Changing spaces

Changing spaces

Brighton Festival and Fringe season is upon us once again, though I've only had a chance to go to a few things so far: a production of Anthony and Cleopatra at the Rialto (felt like a bit of a student production), a jazz thing called Played Twice where Kind Of Blue was played as an album and then by a band (cool, but started a bit late and the pianist looked like Jordan Peterson), and Olga Koch's Fight (very funny, give it a look if you're in Edinburgh for the festival). One of my favourite things about the Festival/Fringe, beyond all the actual content, is The Warren.

Usually a muddy patch of grass in front of St Peter's Church, for a month in summer it transforms into a enclosure containing a series of performance venues ringing a large number of food and drink stalls. It might not sound like much, but it serves as a locus, a point around which other things and people gather. It changes the feel of the city somehow, makes it feel like it has a beating heart for a short time, a true, vital centre.

When I was younger, the London to Brighton Bike Ride went through the village where I lived.
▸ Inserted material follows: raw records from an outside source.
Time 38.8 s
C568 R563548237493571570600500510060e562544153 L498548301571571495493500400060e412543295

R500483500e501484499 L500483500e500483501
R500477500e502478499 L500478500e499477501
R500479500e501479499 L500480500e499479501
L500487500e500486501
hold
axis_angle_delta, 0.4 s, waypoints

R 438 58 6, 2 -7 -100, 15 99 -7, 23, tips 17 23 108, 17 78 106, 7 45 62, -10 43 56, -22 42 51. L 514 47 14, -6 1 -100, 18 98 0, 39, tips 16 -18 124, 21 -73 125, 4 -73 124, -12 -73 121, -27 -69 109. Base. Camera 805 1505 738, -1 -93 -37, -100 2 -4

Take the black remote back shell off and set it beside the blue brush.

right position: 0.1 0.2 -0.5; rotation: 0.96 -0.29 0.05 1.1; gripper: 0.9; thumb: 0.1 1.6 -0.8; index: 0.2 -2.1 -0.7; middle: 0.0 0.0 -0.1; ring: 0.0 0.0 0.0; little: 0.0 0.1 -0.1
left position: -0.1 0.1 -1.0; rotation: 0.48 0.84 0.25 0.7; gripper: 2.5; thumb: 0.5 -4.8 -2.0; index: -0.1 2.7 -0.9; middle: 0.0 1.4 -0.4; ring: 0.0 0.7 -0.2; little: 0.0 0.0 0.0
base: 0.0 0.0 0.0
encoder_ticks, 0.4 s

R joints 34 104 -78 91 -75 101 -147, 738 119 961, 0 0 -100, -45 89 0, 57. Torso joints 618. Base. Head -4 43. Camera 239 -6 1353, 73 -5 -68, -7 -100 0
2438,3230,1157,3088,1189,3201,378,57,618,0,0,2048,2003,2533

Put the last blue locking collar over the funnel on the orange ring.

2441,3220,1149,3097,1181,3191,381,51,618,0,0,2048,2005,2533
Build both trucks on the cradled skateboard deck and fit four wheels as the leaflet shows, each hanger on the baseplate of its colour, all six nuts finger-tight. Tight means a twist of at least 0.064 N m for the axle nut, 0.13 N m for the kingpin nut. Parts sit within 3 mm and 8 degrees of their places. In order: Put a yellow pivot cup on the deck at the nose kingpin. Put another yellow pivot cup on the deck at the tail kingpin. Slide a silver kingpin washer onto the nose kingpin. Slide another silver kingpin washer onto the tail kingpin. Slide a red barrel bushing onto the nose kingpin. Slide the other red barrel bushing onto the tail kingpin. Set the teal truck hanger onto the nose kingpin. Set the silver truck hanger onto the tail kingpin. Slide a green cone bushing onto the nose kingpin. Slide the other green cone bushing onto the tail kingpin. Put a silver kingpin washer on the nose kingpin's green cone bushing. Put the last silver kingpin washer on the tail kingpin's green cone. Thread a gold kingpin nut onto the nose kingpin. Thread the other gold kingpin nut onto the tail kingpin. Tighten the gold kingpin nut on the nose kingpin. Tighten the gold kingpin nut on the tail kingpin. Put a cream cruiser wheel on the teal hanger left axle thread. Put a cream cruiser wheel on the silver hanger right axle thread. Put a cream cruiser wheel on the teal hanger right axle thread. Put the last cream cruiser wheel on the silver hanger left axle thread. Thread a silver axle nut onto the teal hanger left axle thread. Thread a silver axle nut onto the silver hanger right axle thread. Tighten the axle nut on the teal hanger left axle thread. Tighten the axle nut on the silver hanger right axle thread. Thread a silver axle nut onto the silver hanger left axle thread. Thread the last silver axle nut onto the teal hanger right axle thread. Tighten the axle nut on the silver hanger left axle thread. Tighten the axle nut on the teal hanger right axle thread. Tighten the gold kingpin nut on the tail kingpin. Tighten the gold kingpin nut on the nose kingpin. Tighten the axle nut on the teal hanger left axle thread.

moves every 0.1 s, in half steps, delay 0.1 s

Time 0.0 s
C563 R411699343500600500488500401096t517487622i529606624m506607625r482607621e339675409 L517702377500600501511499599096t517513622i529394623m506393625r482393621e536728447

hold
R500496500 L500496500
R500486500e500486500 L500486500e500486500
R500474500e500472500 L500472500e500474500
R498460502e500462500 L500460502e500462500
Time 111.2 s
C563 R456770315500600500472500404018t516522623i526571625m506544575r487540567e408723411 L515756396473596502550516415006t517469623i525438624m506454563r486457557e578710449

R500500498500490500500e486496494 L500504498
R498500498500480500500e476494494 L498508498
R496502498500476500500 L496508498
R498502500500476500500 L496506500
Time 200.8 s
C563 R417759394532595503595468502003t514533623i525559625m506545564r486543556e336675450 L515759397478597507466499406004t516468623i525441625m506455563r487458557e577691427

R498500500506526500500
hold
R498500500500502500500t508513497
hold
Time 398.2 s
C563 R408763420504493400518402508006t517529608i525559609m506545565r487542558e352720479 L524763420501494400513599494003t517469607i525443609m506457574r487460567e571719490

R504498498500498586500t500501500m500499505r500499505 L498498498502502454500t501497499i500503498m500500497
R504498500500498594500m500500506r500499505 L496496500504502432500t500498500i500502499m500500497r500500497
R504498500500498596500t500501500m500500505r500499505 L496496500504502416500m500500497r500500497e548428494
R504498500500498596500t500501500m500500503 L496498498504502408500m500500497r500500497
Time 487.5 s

Usually bisected by a main road, for a morning and an afternoon every Father's Day rather than cars the road was full of bicycles and people. It opened up mobility (obviously people cross the road all the time, but it always surprised me how different it was, how much more ownership of the space you felt, when you just had to manoeuvre around some slow-moving bikes). Not only that, it brought everyone out of their homes, ginned up a real sense of community. The Warren is similar—it creates a semi-open public space where lots of people congregate (even late into the night) in the middle of town. It creates a sense of community, albeit far more fragmentary and diffuse. It turns some trees and large puddles into a place where people come and go and things happen.

I was sad to read that The Warren will be moving away from St Peter's from next year. Hopefully it'll find a new home that allows it continue to function as the city's temporary vital centre.